>>3646805>You will get same exposure when you used 50mm f4 on full frame and 35mm f4 on apsc when using same iso on same generation sensors.You're missing the point.
Yes, you will get (more or less) the same exposure with f/4 and same ISO regardless of sensor size.
But you can shoot ISO 800 in a situation where you have to shoot ISO 400 on the crop sensor, so you'd need to have an extra stop of aperture on the crop sensor to compensate for that if you want to keep the same shutter speed.
So in terms of whether or not you can get the shot, you need a stop wider aperture on your lenses for the crop sensor. That's what we mean.
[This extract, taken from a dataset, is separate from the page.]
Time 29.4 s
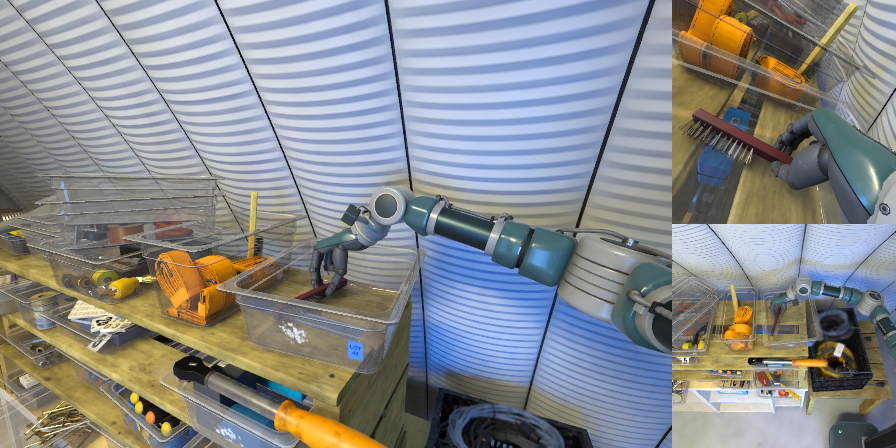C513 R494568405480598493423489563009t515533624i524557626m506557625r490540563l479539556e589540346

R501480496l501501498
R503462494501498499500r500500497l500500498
>>3646812>Increasing iso decreases resolution and dynamic range. By increasing it you loose all advantages of larger sensor size.You lose the advantages of the larger sensor size, but in that scenario, you're one stop up in ISO and one stop down in aperture. That's the point we're making.
E.g.,
FF, ISO 800, 50/2.8, 1/100th
Crop, ISO 400, 35/2.0, 1/100th
These two will give you roughly equivalent shots. Roughly the same image quality, roughly the same depth of field, roughly the same field of view and perspective. To make them equivalent, you have to scale the aperture.
If you use the same aperture, i.e.,
FF: 50/2.0, ISO 400, 1/100th
Crop: 35/2.0, ISO 400, 1/100th
You'll get the same *exposure*, but you won't get equivalent pictures. The FF one will have shallower depth of field and better image quality.